In dozens of states, the Republican Party has responded to Donald Trump’s defeat by trying to change election laws, often to make voting more difficult.

The Democratic Party is struggling to figure out how to respond.

And voting-right experts are worried that the result could be the biggest rollback of Americans’ voting rights since the demise of Reconstruction in the 19th century.

First, some background: Trump did not start this trend. For more than a decade, Republican politicians — often worried about their ability to win elections in a diversifying country — have tried to reduce voting access. But Trump’s defeat and his repeated claims about voter fraud (almost all of them false) have lent new energy to the effort.

Legislators in Georgia are pushing bills that would make it harder to register and harder to vote by mail. Arizona, Pennsylvania and several other states are also considering new restrictions on mail voting. The Brennan Center for Justice, a think tank in New York, has counted 253 bills across 43 states seeking to tighten voting rules, as The Times’s Michael Wines has noted.

It’s a reflection of a widespread belief among Republican officials that high voter turnout hurts their chances of winning elections. They may be wrong about that: As the Republican Party has become more working class, it has attracted many supporters who vote only occasionally.

Still, Republican candidates will probably benefit from any changes that disproportionately affect Black and Latino voters, like the elimination of automatic registration. “The restrictions we’re seeing are going to have a greater impact on the communities that have been most traditionally disadvantaged,” says Myrna Pérez, a voting rights expert at the Brennan Center.

Democrats, along with any Republicans and independents who favor wider voting access, have three possible ways to respond. One of those three will be on display today at the Supreme Court.

‘The last place you want to be’

The court will hear a case from Arizona in which Democratic officials are challenging two state provisions. One requires the disposal of any ballots cast at the wrong precinct, and another forbids people — like church leaders or party organizers — to collect absentee ballots for submission. The Democrats argue that these provisions especially affect minority voters and thus violate the Voting Rights Act. (Adam Liptak, The Times’s Supreme Court reporter, explains in more depth here.)

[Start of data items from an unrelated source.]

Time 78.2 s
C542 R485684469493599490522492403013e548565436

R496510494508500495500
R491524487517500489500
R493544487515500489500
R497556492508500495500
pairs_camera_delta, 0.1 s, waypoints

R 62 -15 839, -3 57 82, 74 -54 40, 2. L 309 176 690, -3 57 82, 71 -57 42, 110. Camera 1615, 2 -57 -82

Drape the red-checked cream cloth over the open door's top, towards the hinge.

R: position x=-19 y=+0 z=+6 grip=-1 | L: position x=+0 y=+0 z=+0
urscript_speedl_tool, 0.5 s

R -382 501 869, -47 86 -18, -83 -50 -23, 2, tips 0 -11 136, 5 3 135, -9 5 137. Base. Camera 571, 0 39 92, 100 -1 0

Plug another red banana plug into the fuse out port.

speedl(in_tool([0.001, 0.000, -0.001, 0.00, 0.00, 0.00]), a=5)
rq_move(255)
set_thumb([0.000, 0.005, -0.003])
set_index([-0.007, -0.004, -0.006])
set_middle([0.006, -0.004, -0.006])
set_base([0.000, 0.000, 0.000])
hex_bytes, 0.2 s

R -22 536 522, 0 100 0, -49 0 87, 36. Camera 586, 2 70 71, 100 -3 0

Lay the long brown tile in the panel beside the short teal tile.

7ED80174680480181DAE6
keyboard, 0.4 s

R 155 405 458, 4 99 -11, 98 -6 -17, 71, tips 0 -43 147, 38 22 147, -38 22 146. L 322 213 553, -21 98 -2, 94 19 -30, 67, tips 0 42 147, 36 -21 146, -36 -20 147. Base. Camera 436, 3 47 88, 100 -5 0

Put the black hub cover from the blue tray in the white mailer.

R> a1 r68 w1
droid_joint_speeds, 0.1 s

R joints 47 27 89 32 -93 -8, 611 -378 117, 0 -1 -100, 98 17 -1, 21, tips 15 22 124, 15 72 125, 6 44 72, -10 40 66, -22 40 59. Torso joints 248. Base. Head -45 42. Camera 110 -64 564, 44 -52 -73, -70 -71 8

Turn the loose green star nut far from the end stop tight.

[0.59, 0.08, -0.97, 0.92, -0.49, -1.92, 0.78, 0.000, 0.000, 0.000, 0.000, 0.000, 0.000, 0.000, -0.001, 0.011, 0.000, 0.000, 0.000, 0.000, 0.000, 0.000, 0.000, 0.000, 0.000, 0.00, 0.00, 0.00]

The Arizona lawsuit is an example of a main way that advocates have tried to protect voting rights over the past few decades: through the courts. Along the way, they have won some victories, including in a recent case from North Carolina.

But they have usually lost. The Supreme Court under Chief Justice John Roberts has generally ruled against voting-rights advocates, and most court observers expect the justices to allow Arizona’s restrictions to stand.

If anything, the justices may use the case to issue a broader ruling that endorses other voting restrictions. “I think the real question here is not what happens to these particular restrictions,” said my colleague Emily Bazelon, who’s covered fights over election laws. “It’s the test the Supreme Court imposes for future challenges to more onerous restrictions, more of which are coming down the pike.”

Richard Hasen, an election-law expert at the University of California, Irvine, told me that he thought Democrats had made a mistake in bringing this case. “If you’re a voting-rights lawyer, the last place you want to be right now is the Supreme Court,” Hasen said.

Hundreds of voters waited in line in West Allis, Wis., on Nov. 3.Chang W. Lee/The New York Times

The filibuster versus voting rights

Other than the courts, the other two main voting-rights battlegrounds are state governments and Congress.

But state governments are hard places to protect voting rights today, because Democrats control only 15 of them — and none in swing states like Arizona, Georgia, Michigan, North Carolina, Pennsylvania or Wisconsin. The Democrats’ biggest problem in many states is the failure to develop a message that resonates not only with college graduates and in major metropolitan areas but also in blue-collar and rural areas. Republicans have compounded that issue through aggressive gerrymandering, including in Michigan, North Carolina and Wisconsin.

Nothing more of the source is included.